On December 12, 2013, in a 166-page opinion, Bankruptcy Judge Allan L. Gropper of the U.S. Bankruptcy Court for the Southern District of New York held that Kerr-McGee Corporation was liable for between $5.1 and $14.5 billion in damages as a result of various fraudulent transfers occurring several years before Tronox Inc. and certain of its affiliates filed for bankruptcy. See Tronox Inc. v. Kerr-McGee Corp. (In re Tronox Inc.), Adv. Proc. No. 09-1198 (ALG), 2013 WL 6596696 (Bankr. S.D.N.Y. Dec. 12, 2013). The fraudulent transfer claims, which were prosecuted by a litigation trust, related to the spinoff and separation of Kerr-McGee’s chemical business from its oil and gas exploration and production business.

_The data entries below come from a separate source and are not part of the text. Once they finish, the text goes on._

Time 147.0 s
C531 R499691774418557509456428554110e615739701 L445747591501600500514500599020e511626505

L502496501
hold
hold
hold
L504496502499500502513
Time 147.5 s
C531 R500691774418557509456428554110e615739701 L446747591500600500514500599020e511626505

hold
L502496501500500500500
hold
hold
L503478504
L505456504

Significantly, the opinion addresses issues of first impression relating to environmental and tort liability in the context of a fraudulent transfer, provides guidance on the unique role that § 502(h) of the Bankruptcy Code can play in fraudulent transfer litigation, and adds to a growing list of cases that address the safe harbors under § 546(e) of the Bankruptcy Code.